27:21 総督は彼らに言った。「おまえたちは二人のうちどちらを釈放してほしいのか。」彼らは言った。「バラバだ。」
27:22 ピラトは彼らに言った。「では、キリストと呼ばれているイエスを私はどのようにしようか。」彼らはみな言った。「十字架につけろ。」
27:23 ピラトは言った。「あの人がどんな悪いことをしたのか。」しかし、彼らはますます激しく叫び続けた。「十字架につけろ。」
27:24 ピラトは、語ることが何の役にも立たず、かえって暴動になりそうなのを見て、水を取り、群衆の目の前で手を洗って言った。「この人の血について私には責任がない。おまえたちで始末するがよい。」
27:25 すると、民はみな答えた。「その人の血は私たちや私たちの子どもらの上に。」
27:26 そこでピラトは彼らのためにバラバを釈放し、イエスはむちで打ってから、十字架につけるために引き渡した。
○ 冤罪事件が問題になることがよくあります。それは犯人なのか違うのか難しいから起こったのでしょう。また、愛する人のためにわざと身代わりに犯人になる人もいます。今日のテキストは明らかに裁判長が「罪を認めない」と言ったイエスが死罪になる話です。そのために極悪犯人バラバが救われるという話です。イエスは不当な裁判でバラバの身代わりに殺されることになったのでしょうか?
来週はイースターです。と言うことで、今週は受難週。金曜日が受難日となります。今日はこのイエスの十字架刑が決まった時の話で、バラバが助かるという話です。
バラバ・イエスという囚人
イエスという名前は一般的だった
1.以前の聖書は「バラバ」としか書いていませんでしたが、新改訳2017では「バラバ・イエス」と書かれています。バラバというのは本名ではなくあだ名で、「バル(息子)」と「アバ(父)」という二つの語からできた合成語で、「父の息子」という意味です。

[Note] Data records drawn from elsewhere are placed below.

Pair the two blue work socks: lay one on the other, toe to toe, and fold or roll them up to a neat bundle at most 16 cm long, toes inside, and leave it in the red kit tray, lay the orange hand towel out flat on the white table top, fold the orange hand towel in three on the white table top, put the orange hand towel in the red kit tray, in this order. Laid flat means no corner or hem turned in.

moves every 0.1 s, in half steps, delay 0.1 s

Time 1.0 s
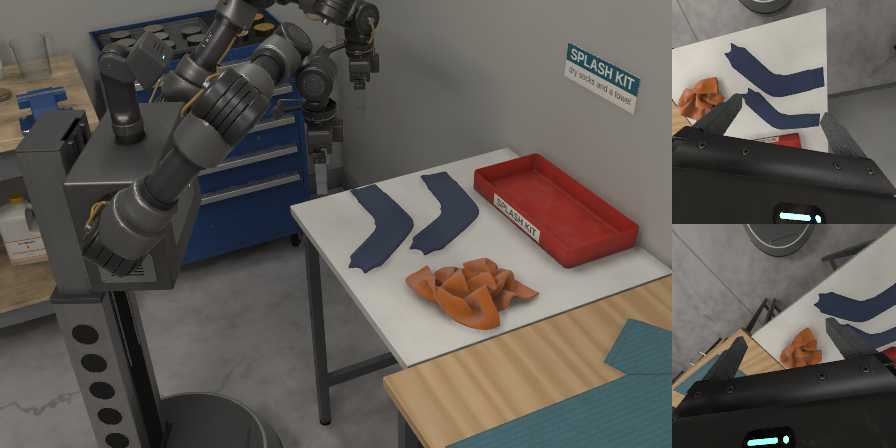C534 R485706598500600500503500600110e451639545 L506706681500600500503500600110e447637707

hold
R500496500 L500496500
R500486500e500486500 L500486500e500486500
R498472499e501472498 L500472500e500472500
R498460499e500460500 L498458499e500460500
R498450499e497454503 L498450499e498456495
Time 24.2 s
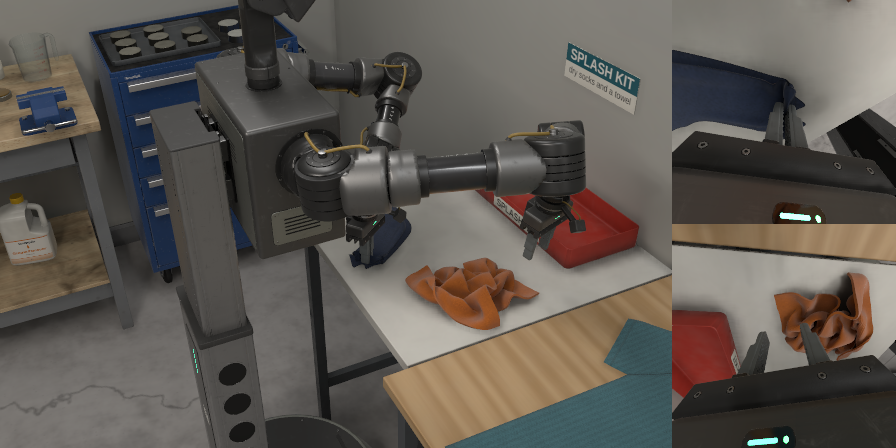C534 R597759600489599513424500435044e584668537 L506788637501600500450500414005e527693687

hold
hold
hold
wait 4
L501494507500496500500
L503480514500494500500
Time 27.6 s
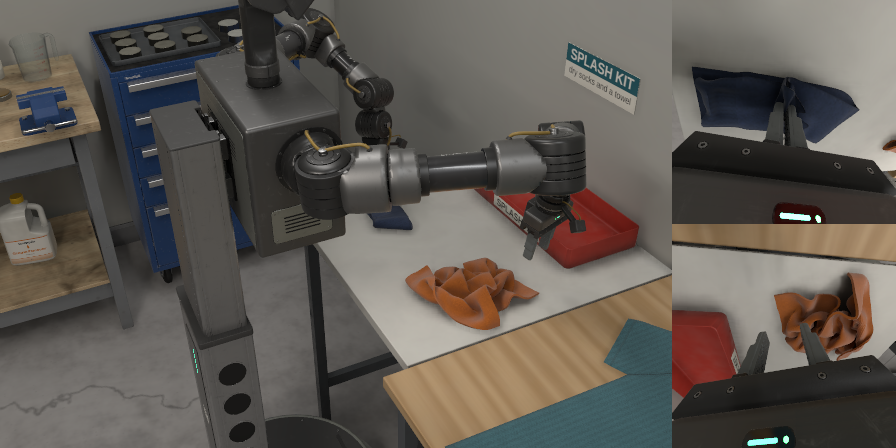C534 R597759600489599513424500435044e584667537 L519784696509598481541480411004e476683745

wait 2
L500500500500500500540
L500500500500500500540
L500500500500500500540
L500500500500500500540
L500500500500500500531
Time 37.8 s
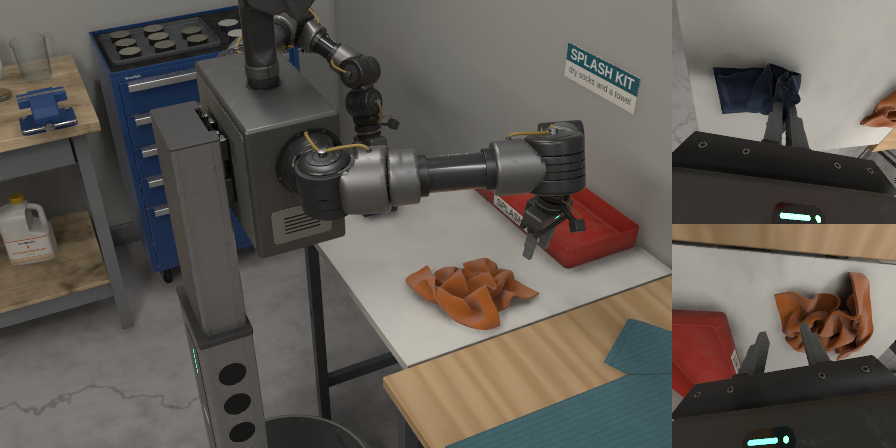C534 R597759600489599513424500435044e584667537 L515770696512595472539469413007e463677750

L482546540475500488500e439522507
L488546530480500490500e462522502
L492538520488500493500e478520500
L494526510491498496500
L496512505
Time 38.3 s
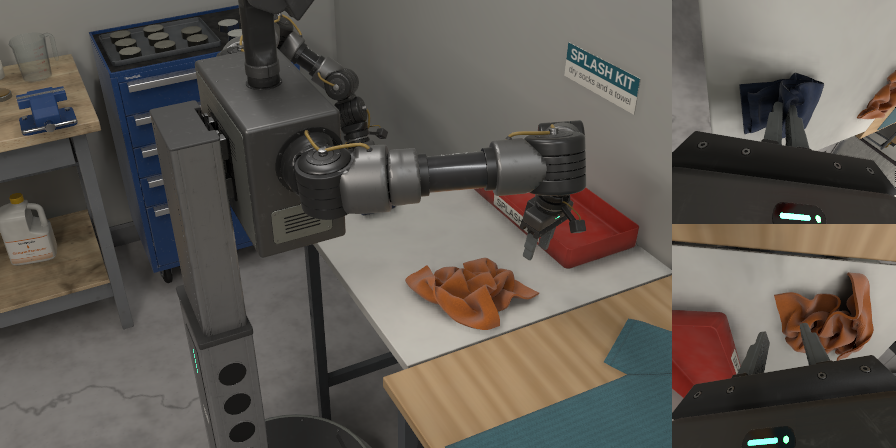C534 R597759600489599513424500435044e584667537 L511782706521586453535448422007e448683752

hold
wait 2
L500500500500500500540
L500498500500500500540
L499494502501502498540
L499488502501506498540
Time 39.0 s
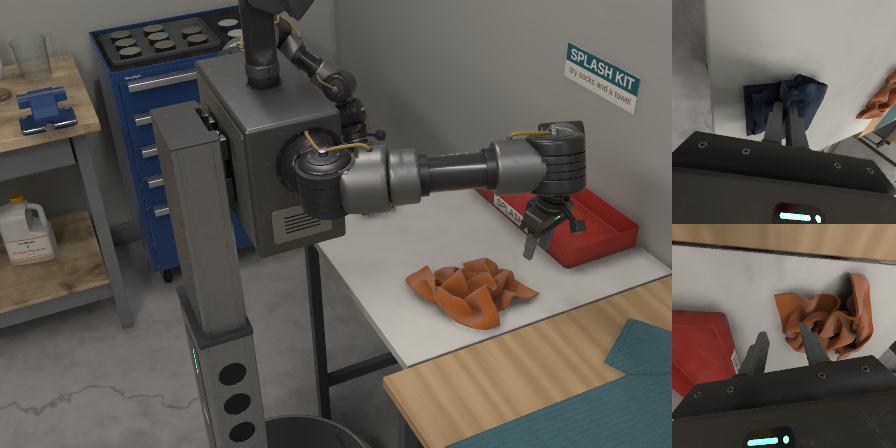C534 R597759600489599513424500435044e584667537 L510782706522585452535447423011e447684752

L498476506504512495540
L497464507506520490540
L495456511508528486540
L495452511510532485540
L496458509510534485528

2.彼の本名は「イエス」です。当時、わりと多くの男性に付けられた名前です。イエスはヘブル語で「イェシュア」で、いわゆる「ヨシュア」です。これがギリシャ語で「イエースース」と呼ばれるのです。
極悪犯バラバが
1.バラバ・イエスはルカ23:19やヨハネ18:40、使徒3:14によると強盗であり、暴動と人殺しで投獄されていた人です。その暴動は「おそらくローマの支配からの武力による解放を目指す政治的意図からの企てであり、当時よく知られていたと思われる」(新エッセンシャル聖書辞典p776)とあります。
2.こんな犯罪人バラバがピラトによって釈放が宣言されました。一方犯罪人扱いされ、十字架刑になったのはイエス・キリストです。バラバの本名もイエス、イエス・キリストと同じ名前です。同じ名前でもこの二人には大きな違いがあります。バラバは政治的な解放を目指したようですが、強盗や人殺しもしたようです。しかし、イエス・キリストは、「イェシュア(主は救い)」としての実質を持ったお方で、人々を罪から解放されました。バラバは、名目だけの「イェシュア」に過ぎませんでした。
ピラトの大誤算
「罪無し」と言ってるのに・・・
1.総督ピラトはローマ皇帝からユダヤを治めるように送られた総督で、今回もこの裁判の責任者、裁判長です。彼にとっては何事もなく日が過ぎて、自分の統治力をローマ皇帝に認めて欲しいのです。そんな彼のところに今回のとんでもない大事件が舞い込んできました。イエスの裁判です。ユダヤ人はイエスを殺せと叫びます。ピラトが得た情報からはイエスが悪い人間には思えません。当然「罪無し」として釈放しなくてはなりません。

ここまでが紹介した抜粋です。